For the first few sessions you'll want to make large pressure adjustments of
2 to 4 psig. This way in about three sessions you can note whether the car
felt better in the low 30's, mid 30's, or high 30's psig range, Once you
feel the car behaves better in one of these ranges, you can move on to 1
psig incremental changes to close in on the optimum setting. If after 5 or 6
laps you know the car is just not right, don't force it. Come in and make an
adjustment. There's no point to driving a really poor handling car and
risking an off track excursion over it.

Once you have some experience with your car, you may find that the best
starting point is only 2 psig less, or as much as 6 or 8 psig less than the
street pressures you run at.

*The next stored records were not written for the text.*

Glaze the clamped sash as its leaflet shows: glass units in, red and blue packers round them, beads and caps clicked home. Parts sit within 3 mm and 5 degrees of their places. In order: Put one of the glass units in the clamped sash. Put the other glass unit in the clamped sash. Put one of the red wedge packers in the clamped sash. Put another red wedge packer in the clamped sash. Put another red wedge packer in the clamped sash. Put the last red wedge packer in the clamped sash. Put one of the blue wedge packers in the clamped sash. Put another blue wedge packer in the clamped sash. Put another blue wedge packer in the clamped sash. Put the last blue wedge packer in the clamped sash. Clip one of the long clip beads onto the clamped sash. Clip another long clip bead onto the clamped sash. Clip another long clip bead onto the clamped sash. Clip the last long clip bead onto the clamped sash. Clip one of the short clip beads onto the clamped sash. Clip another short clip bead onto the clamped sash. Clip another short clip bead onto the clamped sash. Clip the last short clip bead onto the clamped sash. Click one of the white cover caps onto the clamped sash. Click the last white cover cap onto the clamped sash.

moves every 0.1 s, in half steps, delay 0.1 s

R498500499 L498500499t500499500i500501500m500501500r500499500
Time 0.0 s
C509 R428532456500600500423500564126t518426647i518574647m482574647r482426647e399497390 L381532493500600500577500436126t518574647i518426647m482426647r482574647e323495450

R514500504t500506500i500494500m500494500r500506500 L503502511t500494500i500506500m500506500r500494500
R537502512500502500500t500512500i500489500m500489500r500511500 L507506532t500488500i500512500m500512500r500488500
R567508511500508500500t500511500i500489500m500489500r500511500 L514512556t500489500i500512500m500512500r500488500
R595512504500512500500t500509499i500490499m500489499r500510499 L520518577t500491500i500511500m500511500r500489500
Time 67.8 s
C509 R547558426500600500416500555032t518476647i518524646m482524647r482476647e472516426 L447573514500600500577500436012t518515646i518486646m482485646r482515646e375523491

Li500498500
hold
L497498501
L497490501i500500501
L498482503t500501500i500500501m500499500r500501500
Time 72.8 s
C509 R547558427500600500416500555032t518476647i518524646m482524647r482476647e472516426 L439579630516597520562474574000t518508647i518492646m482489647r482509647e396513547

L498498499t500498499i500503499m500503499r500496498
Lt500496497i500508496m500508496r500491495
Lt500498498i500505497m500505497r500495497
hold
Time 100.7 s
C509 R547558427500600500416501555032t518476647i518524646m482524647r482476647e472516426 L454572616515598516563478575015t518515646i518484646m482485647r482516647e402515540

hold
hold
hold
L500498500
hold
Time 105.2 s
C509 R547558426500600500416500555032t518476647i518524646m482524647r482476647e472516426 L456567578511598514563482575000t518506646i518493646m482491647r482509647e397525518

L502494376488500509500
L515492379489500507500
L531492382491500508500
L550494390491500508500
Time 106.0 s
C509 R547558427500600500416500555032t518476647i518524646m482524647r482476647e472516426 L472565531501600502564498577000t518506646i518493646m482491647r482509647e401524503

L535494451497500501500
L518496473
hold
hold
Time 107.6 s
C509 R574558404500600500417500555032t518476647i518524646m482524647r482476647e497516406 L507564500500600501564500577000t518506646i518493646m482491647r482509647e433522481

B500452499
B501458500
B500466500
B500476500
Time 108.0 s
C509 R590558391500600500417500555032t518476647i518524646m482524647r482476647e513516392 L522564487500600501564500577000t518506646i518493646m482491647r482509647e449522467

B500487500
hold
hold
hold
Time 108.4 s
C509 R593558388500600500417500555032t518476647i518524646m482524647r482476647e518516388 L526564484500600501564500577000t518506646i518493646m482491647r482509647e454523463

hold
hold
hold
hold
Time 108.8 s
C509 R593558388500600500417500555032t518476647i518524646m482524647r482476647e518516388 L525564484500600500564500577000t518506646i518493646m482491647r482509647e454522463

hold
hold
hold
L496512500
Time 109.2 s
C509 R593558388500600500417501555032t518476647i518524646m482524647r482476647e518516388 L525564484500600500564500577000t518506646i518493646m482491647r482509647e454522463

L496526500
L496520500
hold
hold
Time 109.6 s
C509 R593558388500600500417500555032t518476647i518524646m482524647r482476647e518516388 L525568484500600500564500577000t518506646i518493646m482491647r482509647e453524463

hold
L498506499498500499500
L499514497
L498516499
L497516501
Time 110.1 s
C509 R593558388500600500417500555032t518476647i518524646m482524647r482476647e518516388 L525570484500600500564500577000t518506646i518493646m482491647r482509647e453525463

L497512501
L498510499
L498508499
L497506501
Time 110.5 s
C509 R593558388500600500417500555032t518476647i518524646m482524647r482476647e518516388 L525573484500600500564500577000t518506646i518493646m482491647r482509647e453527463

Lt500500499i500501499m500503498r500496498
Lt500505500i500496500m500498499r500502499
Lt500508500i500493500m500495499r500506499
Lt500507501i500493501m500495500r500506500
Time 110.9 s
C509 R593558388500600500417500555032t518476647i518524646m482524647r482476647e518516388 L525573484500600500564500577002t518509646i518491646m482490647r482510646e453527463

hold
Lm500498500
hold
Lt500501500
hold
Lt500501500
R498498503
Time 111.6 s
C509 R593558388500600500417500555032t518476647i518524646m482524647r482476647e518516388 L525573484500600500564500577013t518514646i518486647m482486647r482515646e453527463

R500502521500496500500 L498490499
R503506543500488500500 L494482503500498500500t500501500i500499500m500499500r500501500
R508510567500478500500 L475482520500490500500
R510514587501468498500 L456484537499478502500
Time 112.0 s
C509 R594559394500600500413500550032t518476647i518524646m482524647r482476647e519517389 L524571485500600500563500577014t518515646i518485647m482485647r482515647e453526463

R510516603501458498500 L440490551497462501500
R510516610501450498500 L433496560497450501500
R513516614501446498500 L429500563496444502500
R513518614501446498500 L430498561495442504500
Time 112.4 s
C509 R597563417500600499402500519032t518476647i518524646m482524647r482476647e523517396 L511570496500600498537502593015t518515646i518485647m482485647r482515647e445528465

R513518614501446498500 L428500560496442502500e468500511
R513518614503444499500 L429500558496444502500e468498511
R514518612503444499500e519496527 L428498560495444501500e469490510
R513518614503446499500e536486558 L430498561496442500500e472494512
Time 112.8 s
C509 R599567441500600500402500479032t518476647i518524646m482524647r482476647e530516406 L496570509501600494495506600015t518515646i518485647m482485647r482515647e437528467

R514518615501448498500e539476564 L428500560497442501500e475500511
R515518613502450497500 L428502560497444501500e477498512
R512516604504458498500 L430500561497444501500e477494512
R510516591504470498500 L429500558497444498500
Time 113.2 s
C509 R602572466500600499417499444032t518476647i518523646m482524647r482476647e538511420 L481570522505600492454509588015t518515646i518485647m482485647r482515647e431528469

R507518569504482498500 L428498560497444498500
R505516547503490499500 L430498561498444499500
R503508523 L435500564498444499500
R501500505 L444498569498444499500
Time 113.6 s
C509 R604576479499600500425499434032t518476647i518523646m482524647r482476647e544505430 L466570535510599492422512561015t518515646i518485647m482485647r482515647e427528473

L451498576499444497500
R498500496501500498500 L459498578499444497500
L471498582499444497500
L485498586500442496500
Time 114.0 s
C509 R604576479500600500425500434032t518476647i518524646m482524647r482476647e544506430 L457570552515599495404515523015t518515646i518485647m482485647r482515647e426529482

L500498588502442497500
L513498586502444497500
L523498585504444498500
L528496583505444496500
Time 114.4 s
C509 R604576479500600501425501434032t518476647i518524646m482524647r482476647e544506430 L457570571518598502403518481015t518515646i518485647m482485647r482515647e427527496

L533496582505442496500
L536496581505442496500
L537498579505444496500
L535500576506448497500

There is a large difference in cars, tires, and
driving style that affect this. However, starting at 5 psig lower than
street pressures should prevent most tires from becoming excessively hard
and slippery, and from exceeding their maximum safe pressure.
Fine Tuning

Once you know the general tire pressure range you're aiming for, you can
make smaller increments to target the optimum setting.

If you're racing on a particular brand and model of tire for the first time,
or you've never taken tire data before, you have some trial and error work
to get through, and this will take some time. Depending on the track time
available to you, it may take more than your first event to close in on the
optimum pressure settings.

If you're running on a race track for the first time ever, this will
lengthen how long it takes to determine the best tire pressures as your own
inconsistent and incorrect driving will cloud the data you collect. However,
take the right data, (use the charts we've provided, and the information in
many of the recommended books), and you'll be able to quickly narrow in on
the best performing pressures.

Based on the car's handling and tire temperature readings, make adjustments
in small increments of 1/2 to 1 psig as needed, then run several more laps
to feel the difference. Repeat this cycle as many times as needed until the
best balance and maximum grip is achieved (as shown by your lap times). Use
the charts we've provided (above and the Tunding Guide) to help interpret
the feel and the tire temperature data into how to adjust the pressures.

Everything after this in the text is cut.